Space Access Update #101 12/13/03
Copyright 2003 by Space Access Society
__________________________________________________ ______________________

Last time we got one of these out the door, we wrote something about
having more to say about NASA's problems in coming weeks. That was
one Space Access conference and a half-year of working for a living
ago.
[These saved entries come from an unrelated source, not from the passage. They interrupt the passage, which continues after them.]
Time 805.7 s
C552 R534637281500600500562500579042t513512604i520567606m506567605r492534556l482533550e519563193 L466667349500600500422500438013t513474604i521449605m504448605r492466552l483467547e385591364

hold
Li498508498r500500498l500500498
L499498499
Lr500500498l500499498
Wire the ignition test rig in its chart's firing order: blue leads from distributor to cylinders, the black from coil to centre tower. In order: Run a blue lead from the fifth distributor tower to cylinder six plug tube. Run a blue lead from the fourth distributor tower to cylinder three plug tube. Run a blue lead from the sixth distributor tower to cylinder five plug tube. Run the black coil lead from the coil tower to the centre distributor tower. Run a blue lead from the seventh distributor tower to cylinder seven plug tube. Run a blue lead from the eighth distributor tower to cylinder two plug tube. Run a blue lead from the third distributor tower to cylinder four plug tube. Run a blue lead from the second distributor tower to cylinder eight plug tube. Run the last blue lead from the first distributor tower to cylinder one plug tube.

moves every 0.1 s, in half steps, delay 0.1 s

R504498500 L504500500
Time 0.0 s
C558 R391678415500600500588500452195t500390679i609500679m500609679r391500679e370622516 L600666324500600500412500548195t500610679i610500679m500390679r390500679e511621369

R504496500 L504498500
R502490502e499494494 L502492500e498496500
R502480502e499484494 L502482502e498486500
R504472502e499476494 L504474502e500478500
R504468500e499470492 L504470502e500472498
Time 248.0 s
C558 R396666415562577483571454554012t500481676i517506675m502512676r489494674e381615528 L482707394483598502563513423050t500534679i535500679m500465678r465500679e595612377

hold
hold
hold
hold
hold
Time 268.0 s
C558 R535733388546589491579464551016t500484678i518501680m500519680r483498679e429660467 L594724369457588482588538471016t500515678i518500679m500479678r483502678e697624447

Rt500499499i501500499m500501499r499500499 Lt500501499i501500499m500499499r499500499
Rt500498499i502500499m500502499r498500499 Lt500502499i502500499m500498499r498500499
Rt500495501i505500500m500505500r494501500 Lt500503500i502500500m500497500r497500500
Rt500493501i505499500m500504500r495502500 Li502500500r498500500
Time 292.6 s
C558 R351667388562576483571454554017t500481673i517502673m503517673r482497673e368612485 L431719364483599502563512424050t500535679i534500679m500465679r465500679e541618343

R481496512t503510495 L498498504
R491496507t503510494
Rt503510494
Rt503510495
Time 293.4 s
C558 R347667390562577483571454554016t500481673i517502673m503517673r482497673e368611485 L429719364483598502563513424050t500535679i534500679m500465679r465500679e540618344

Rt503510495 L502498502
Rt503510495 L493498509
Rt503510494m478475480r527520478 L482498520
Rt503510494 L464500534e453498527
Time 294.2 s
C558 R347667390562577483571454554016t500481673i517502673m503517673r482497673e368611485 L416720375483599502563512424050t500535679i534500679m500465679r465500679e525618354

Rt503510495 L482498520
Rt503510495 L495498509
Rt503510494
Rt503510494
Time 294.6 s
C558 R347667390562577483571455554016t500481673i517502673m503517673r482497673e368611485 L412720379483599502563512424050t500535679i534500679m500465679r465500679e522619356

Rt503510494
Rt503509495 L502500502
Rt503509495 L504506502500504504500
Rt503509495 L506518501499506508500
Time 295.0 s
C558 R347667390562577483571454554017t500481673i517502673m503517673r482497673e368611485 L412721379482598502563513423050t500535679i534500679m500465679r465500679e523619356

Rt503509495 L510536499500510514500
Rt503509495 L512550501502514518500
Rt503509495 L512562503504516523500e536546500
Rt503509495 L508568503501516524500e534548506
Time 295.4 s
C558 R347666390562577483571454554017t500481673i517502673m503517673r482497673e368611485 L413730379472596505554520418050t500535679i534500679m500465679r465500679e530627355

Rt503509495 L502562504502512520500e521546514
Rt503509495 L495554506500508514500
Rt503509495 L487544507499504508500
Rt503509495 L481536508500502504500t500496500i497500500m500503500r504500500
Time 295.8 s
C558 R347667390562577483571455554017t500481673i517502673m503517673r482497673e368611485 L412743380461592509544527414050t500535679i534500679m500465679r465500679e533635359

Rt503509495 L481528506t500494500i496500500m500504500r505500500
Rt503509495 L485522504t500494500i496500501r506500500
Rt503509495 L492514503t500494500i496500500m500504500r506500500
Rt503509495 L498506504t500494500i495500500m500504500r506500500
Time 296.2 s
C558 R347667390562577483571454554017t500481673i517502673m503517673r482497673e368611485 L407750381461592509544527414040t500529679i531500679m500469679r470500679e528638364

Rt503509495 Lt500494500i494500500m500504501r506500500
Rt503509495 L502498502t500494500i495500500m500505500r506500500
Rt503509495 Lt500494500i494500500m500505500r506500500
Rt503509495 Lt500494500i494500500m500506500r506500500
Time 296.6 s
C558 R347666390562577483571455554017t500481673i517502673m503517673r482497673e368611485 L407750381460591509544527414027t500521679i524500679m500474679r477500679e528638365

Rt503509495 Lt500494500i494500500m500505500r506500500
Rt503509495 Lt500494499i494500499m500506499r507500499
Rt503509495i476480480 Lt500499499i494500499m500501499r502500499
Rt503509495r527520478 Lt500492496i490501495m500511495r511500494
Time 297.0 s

No more promises - but for the moment, we're writing again.
That, and starting to put together the next Space Access conference.
Thursday afternoon April 22nd through Saturday night April 24th, in
the Phoenix metro area; more details as we nail them down.
__________________________________________________ ______________________

Contents this issue:

- The Future of NASA Manned Space: Constrained Choices

(More on the current state of play in the emerging cheap-access
industry in late December... This time for sure!)
__________________________________________________ ______________________


The Future of NASA Manned Space: Constrained Choices


There has been a lot of breathless speculation on what the current
Administration review of national space policy might lead to, much
of it centered on what if anything the President might choose to
talk about on the upcoming 100th birthday of powered flight,
December 17th 2003. We have no inside scoops, but we do have a few
thoughts on the matter.

Our standard disclaimer on this: NASA is not a monolith; it's a
whole collection of organizations of wildly varying size, missions,
and competence. Some parts of NASA are both competent and
efficient, many are at least marginally functional, and some are
massively dysfunctional bureaucratic quagmires. There are lots of
good people in NASA, some fortunate enough to be able to quietly go
about producing value for the country, some mired up to their
eyeballs in the aforementioned quagmires. Unless we specify
otherwise, from here on we'll use "NASA" as shorthand for by far the
largest single part of the agency, the Shuttle/Station manned
spaceflight establishment.

First, however, consider that December 17th is the centennial of the
*airplane*, that the first "A" in NASA stands for "aeronautics", and
that the agency's problems are not confined to its space operations.
It occurs to us that come the 17th, the President might have
something to say on aeronautics. Just a guess, of course.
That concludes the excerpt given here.